At 01:42 AM 10/7/2006, Harald Alvestrand wrote:
<snip>
Many universities require their students to buy their own laptops, but prohibit certain types of activity from those laptops (like spamming, DDOS-attacks and the like). They would love to have the ability to run some kind of NEA procedure to ensure that laptops are reasonably virus-free and free from known vulnerabilities, and are important enough in their students' lives that they can probably enforce it without a complaint about "violation of privacy".

Just pointing out that there's one use case with user-managed endpoints where NEA is not obviously a bad idea.

My email ventures into a bit of non-IETF territory, but we are discussing use cases, and so I guess it's on topic.
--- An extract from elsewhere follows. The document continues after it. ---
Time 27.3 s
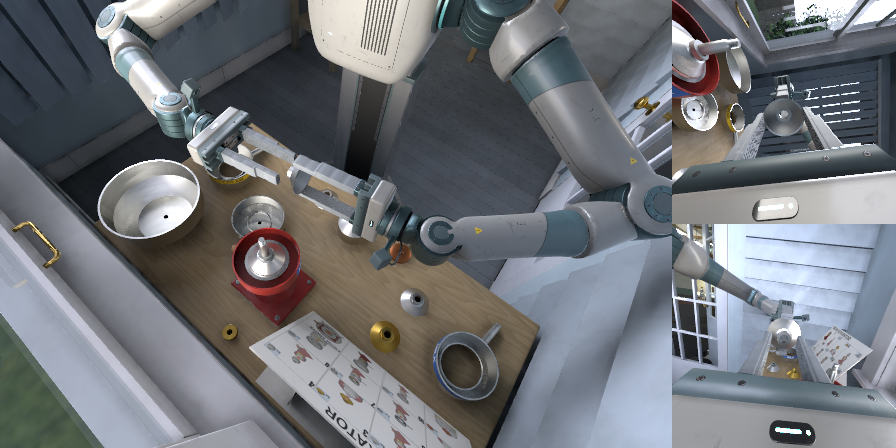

Universities should be the last places to try antics like NEA. Whereas an operational network would be a priority to them, it is also important that they allow students to experiment with new applications. If we are believing that general purpose computing will be taken away from college students, we are indeed talking about a different world.
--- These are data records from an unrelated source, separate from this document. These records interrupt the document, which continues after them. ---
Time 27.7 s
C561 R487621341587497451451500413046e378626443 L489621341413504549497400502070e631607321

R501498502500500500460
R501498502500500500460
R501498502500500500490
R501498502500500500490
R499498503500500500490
In any event, the bottomline is NEA as a solution to "network protection" is a leaky bucket at best.

NEA at best *may* raise the bar in attacking a "closed" network where endpoints are owned and tightly controlled by the organization that owns the network.

Services are currently offered that detect abnormal traffic, where users are directed to scrubbing services suitable for ISPs or universities. This is done through walled garden techniques. Once remediation is completed, restrictions are removed. This does not depend upon specific conformance standardization, but rather specialized utilities loaded with a browser where restrictions are also applied. When the system in question is not using a browser, other methods of notification of a need for remediation are needed.

A standardize signaling of asserted conformance and a need for remediation might be where this effort is best focused.